You can decode and verify using io.jwt.decode_verify
.
io.jwt.decode_verify(input.token, {
"secret": "secret",
"alg": "hs256",
})
[
false,
{},
{}
]
See the Policy Reference for additional verification constraints.
To get certificates into the policy, you can either hardcode them or provide them as environmental variables to OPA and then use the opa.runtime
builtin to retrieve those variables.
# all runtime information
runtime := opa.runtime()
# environment variables provided when OPA started
runtime.env
# the env variable PROD_CERTIFICATE
runtime.env.PROD_CERTIFICATE
How do I Write Policies Securely?
Depending on the use case and the integration with OPA that you are using, the style of policy you choose can impact your overall security posture. Below we show three styles of authoring policy and compare them.
Default allow. This style of policy allows every request by default. The rules you write dictate which requests should be rejected.
# entry point is 'deny'
default deny = false
deny { ... }
deny { ... }
If you assume all of the rules you write are correct, then you know that every rejection the policy produces should truly be rejected. However, there could be requests that are allowed that you may not truly want allowed, but you simply neglected to write the rule for. For operations, this is often a useful style of policy authoring because it allows you to incrementally tighten the controls for a system from wherever that system starts. For security, this style is less appropriate because it allows unknown bad actions to occur.
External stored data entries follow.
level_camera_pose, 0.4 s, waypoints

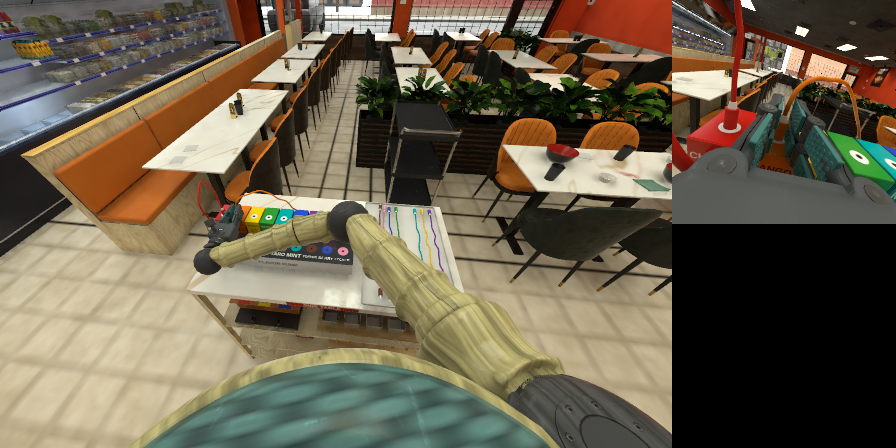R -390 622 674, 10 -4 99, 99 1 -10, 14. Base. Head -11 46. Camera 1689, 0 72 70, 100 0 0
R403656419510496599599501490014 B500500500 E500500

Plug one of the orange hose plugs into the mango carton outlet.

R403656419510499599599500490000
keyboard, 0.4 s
Default deny. This style of policy rejects every request by default. The rules you write dictate which requests should be allowed.
# entry point is 'allow'
default allow = false
allow { ... }
allow { ... }
If you assume your rules are correct, the only requests that are accepted are known to be safe. Any statements you leave out reject requests that in actuality are safe but which you did not know were safe. For operations, these policies are less suitable for incrementally improving the policy posture of a system because the initial policy must explicitly allow all of the behaviors that are necessary for the system to operate correctly. For security, these policies ensure that any request that is allowed is known to be safe (because there is a rule saying it is safe).
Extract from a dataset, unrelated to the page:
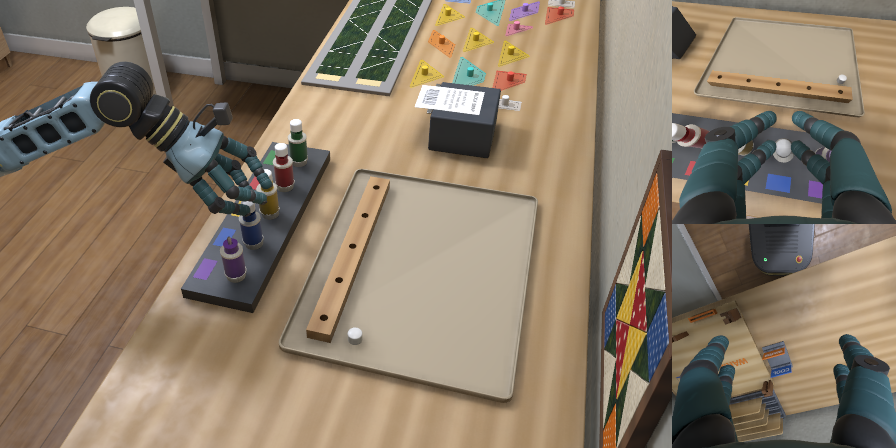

Default allow with deny override. This style of policy rejects every request by default. You write rules that dictate which requests should be allowed, and optionally you write other rules that dictate which of those allowed requests should be rejected.
# entry point is 'authz'
default authz = false
authz {
allow
not deny
}
allow { ... }
deny { ... }
This hybrid approach to policy authoring combines the two previous styles. These policies allow relatively coarse grained parts of the request space and then carve out of each part what should actually be denied. Any deny statements that you forget lead to security problems; any allow statements you forget lead to operational problems. But since this approach allows you to implement either of the other two, it is a common pattern across use cases.
Non-boolean policies. The examples above focus on policies with boolean decisions. Policies that make non-boolean decisions typically have similar tradeoffs. Are you enumerating the conditions under which requests are permitted (e.g. the list of clusters to which an app SHOULD be deployed) or are you enumerating the conditions under which requests are prohibited (e.g. the list of clusters to which an app SHOULD NOT be deployed). While the details differ, the concepts are often similar.